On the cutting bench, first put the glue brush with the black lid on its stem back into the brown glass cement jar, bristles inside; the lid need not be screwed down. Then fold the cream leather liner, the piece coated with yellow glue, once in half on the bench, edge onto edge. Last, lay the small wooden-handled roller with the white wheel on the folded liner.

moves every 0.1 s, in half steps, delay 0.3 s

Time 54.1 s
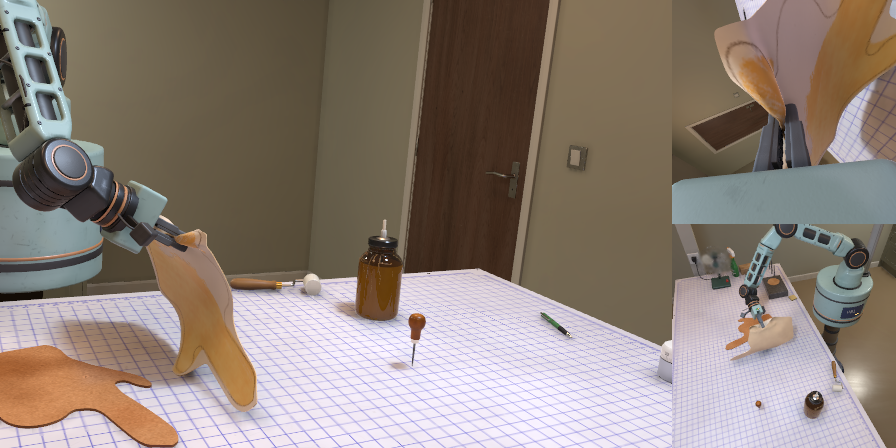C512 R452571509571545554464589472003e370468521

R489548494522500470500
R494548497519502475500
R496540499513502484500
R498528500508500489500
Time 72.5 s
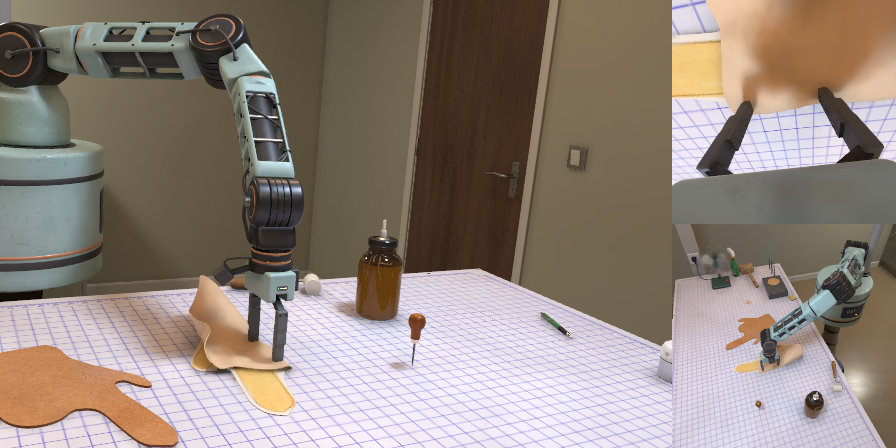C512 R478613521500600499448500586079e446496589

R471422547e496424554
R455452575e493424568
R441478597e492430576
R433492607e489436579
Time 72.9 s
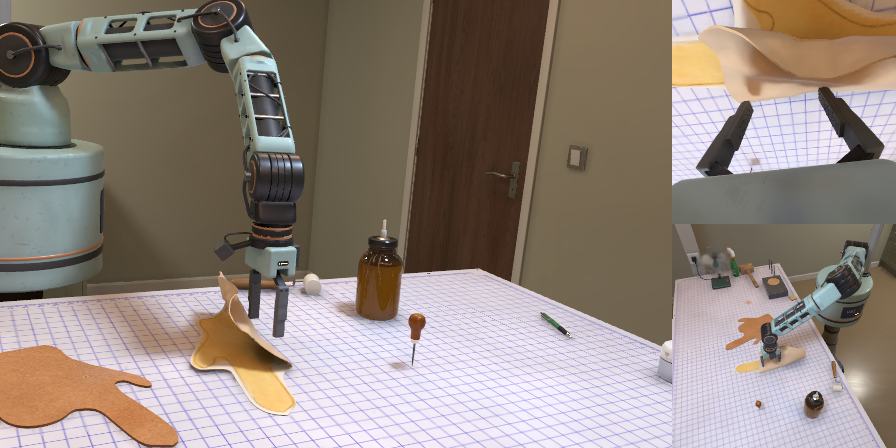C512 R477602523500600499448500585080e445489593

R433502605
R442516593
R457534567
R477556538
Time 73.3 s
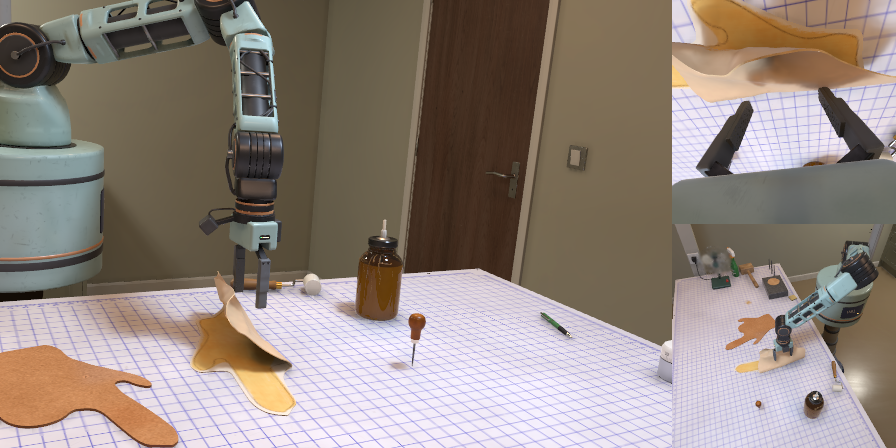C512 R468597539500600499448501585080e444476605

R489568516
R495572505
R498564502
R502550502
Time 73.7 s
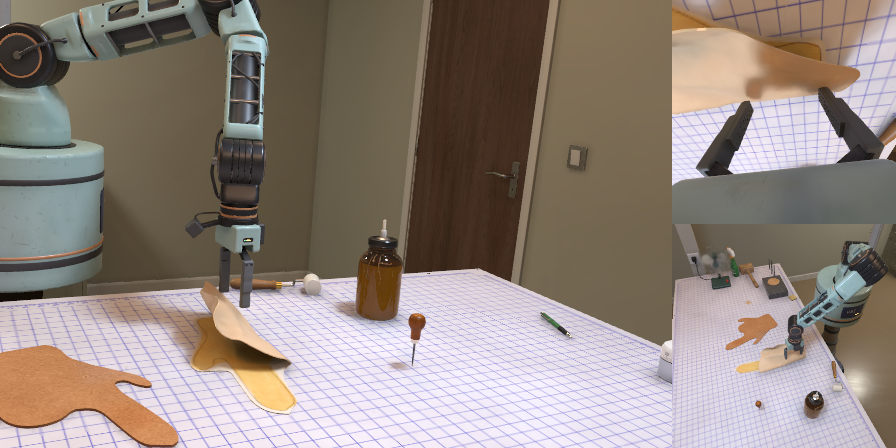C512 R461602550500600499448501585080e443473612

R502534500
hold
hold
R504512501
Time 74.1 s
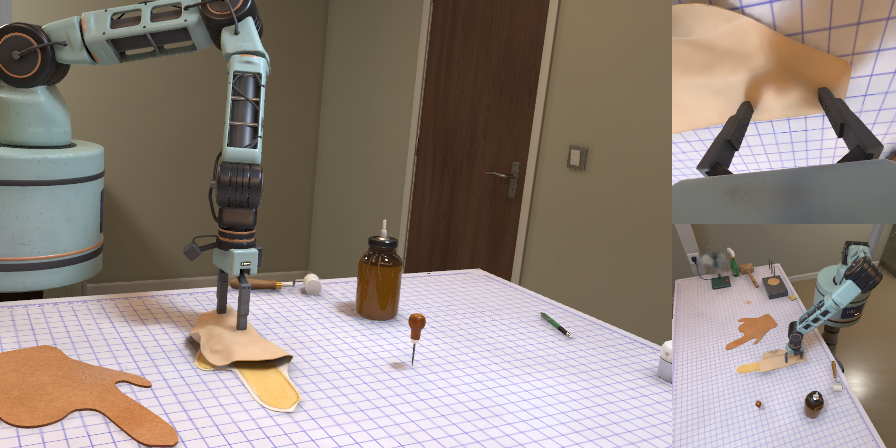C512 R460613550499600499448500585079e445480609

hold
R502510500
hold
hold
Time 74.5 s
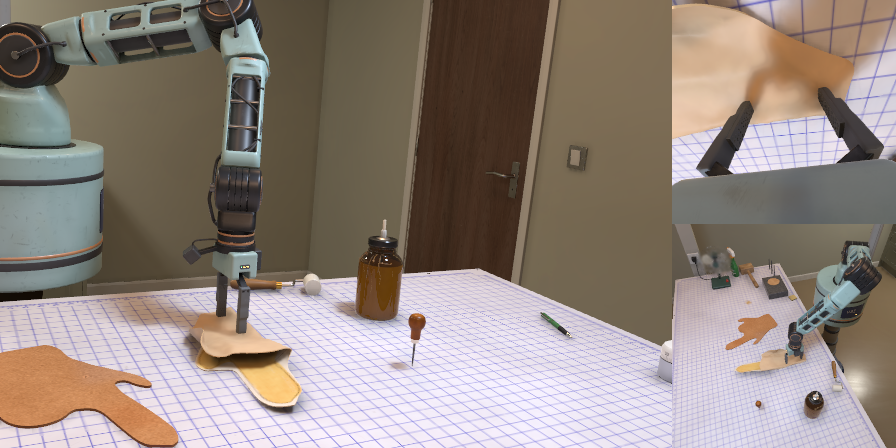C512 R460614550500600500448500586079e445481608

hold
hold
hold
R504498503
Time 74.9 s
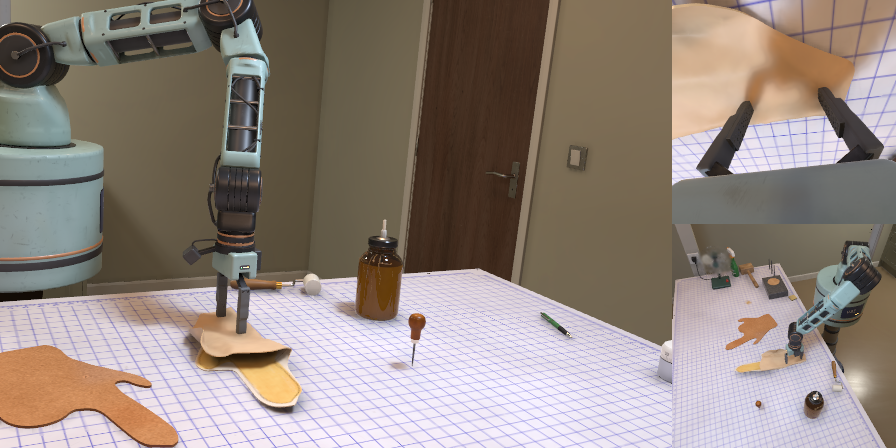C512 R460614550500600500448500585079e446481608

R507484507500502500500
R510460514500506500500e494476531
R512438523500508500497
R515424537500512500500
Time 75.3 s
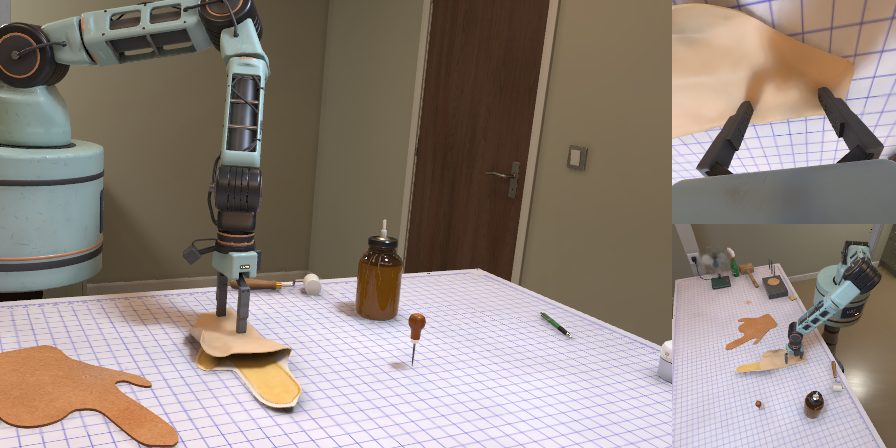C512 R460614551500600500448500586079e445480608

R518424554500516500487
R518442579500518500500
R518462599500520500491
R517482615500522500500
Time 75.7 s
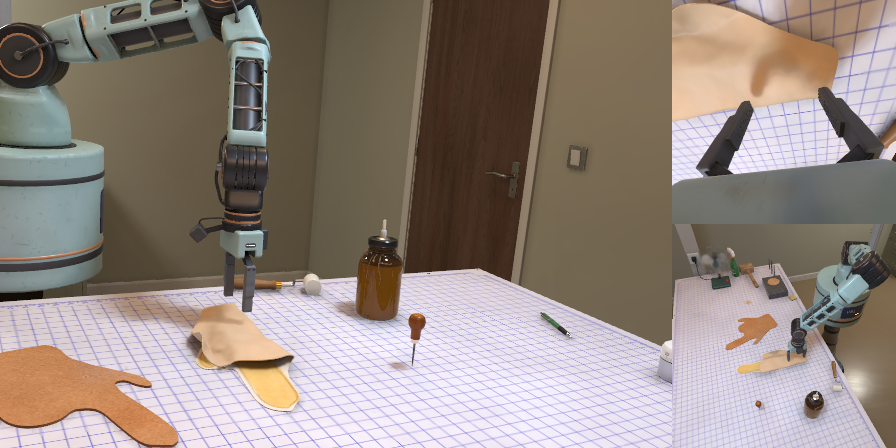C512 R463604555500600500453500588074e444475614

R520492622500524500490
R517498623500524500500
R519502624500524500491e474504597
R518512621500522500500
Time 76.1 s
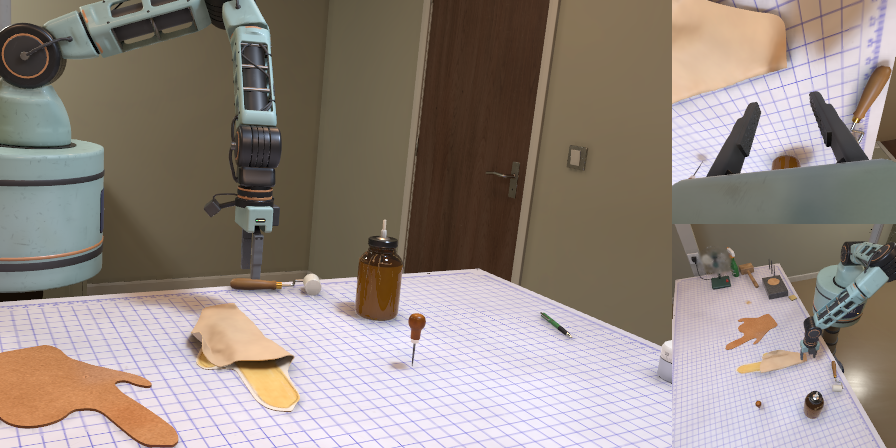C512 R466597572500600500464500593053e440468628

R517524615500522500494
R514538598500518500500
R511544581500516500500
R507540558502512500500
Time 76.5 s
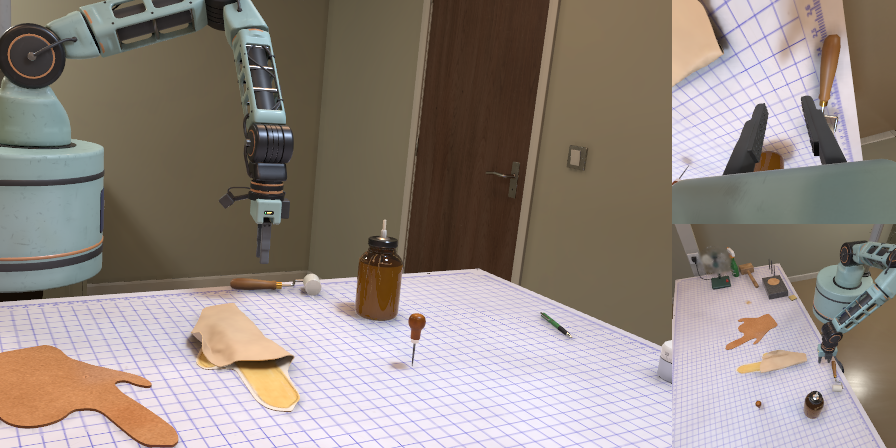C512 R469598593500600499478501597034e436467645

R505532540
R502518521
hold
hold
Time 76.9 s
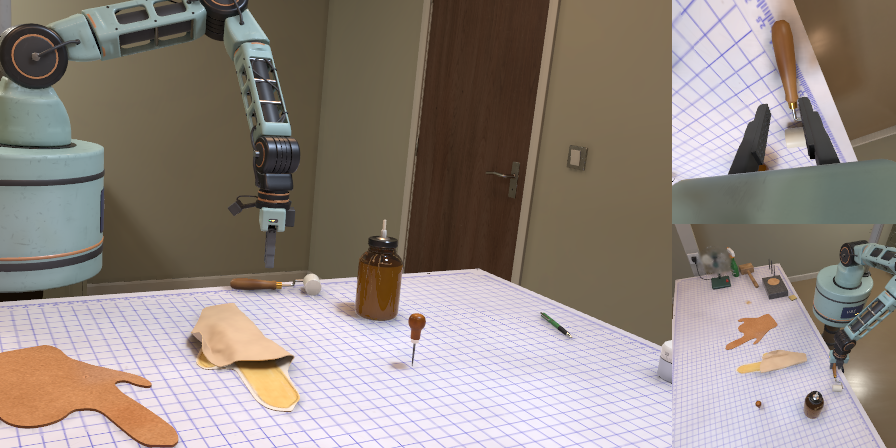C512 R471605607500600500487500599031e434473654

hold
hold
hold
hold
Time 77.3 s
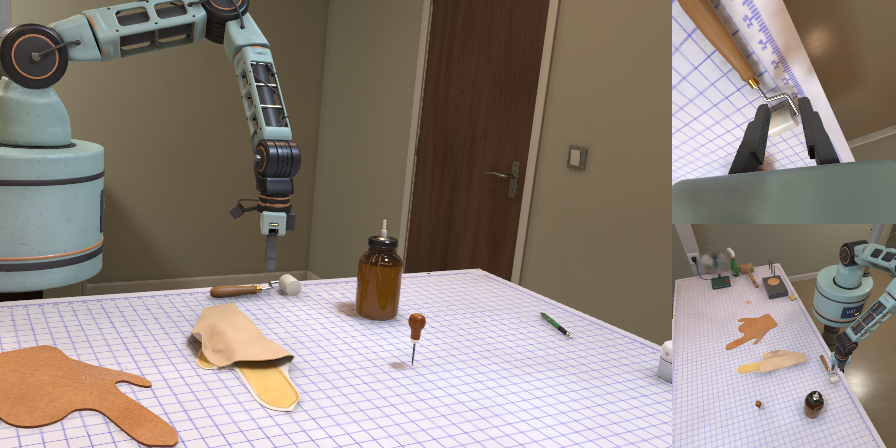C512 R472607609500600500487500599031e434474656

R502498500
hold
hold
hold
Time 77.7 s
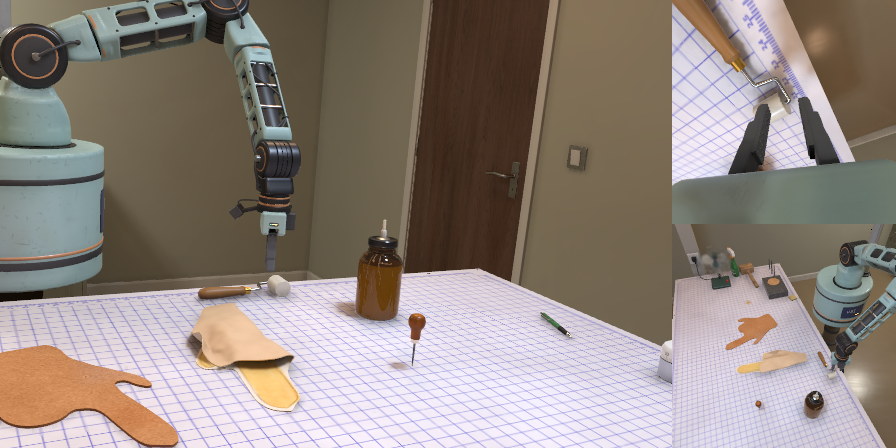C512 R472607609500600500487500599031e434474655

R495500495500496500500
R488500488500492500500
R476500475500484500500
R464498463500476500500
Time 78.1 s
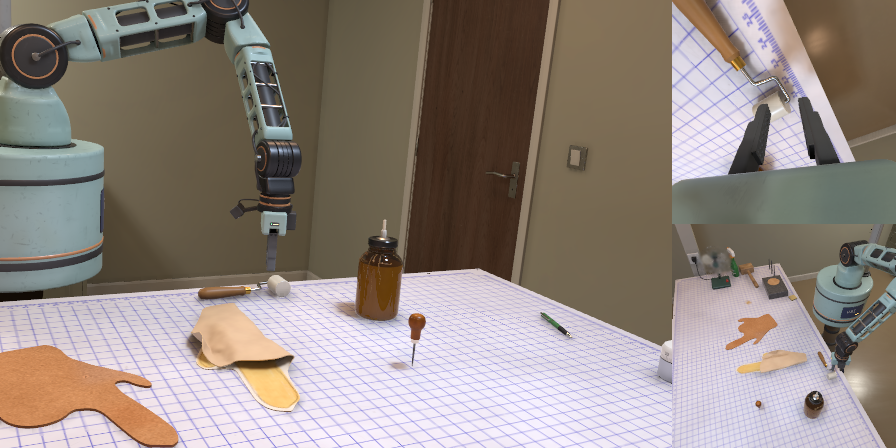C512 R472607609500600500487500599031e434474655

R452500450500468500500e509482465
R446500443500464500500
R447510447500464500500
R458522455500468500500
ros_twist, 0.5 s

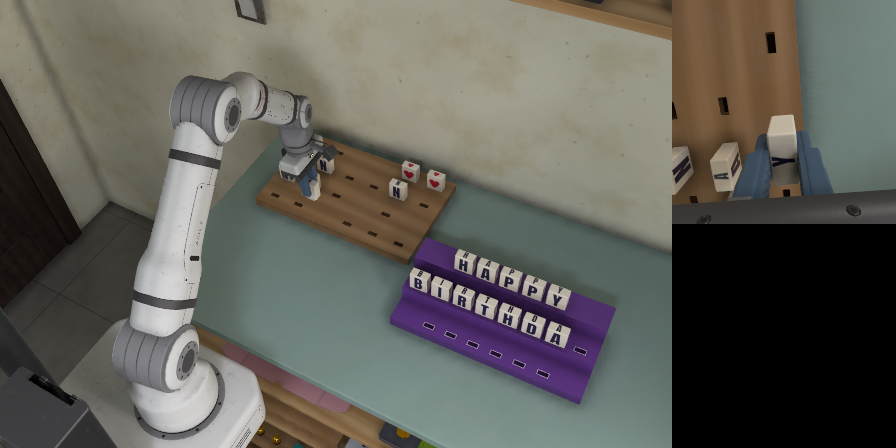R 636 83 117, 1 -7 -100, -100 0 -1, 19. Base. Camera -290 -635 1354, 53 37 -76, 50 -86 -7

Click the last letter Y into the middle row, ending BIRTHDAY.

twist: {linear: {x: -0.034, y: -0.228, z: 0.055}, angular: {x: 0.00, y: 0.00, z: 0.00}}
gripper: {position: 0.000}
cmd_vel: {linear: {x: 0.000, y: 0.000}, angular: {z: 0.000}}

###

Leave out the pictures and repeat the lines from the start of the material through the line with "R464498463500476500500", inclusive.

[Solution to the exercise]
On the cutting bench, first put the glue brush with the black lid on its stem back into the brown glass cement jar, bristles inside; the lid need not be screwed down. Then fold the cream leather liner, the piece coated with yellow glue, once in half on the bench, edge onto edge. Last, lay the small wooden-handled roller with the white wheel on the folded liner.

moves every 0.1 s, in half steps, delay 0.3 s

Time 54.1 s
C512 R452571509571545554464589472003e370468521

R489548494522500470500
R494548497519502475500
R496540499513502484500
R498528500508500489500
Time 72.5 s
C512 R478613521500600499448500586079e446496589

R471422547e496424554
R455452575e493424568
R441478597e492430576
R433492607e489436579
Time 72.9 s
C512 R477602523500600499448500585080e445489593

R433502605
R442516593
R457534567
R477556538
Time 73.3 s
C512 R468597539500600499448501585080e444476605

R489568516
R495572505
R498564502
R502550502
Time 73.7 s
C512 R461602550500600499448501585080e443473612

R502534500
hold
hold
R504512501
Time 74.1 s
C512 R460613550499600499448500585079e445480609

hold
R502510500
hold
hold
Time 74.5 s
C512 R460614550500600500448500586079e445481608

hold
hold
hold
R504498503
Time 74.9 s
C512 R460614550500600500448500585079e446481608

R507484507500502500500
R510460514500506500500e494476531
R512438523500508500497
R515424537500512500500
Time 75.3 s
C512 R460614551500600500448500586079e445480608

R518424554500516500487
R518442579500518500500
R518462599500520500491
R517482615500522500500
Time 75.7 s
C512 R463604555500600500453500588074e444475614

R520492622500524500490
R517498623500524500500
R519502624500524500491e474504597
R518512621500522500500
Time 76.1 s
C512 R466597572500600500464500593053e440468628

R517524615500522500494
R514538598500518500500
R511544581500516500500
R507540558502512500500
Time 76.5 s
C512 R469598593500600499478501597034e436467645

R505532540
R502518521
hold
hold
Time 76.9 s
C512 R471605607500600500487500599031e434473654

hold
hold
hold
hold
Time 77.3 s
C512 R472607609500600500487500599031e434474656

R502498500
hold
hold
hold
Time 77.7 s
C512 R472607609500600500487500599031e434474655

R495500495500496500500
R488500488500492500500
R476500475500484500500
R464498463500476500500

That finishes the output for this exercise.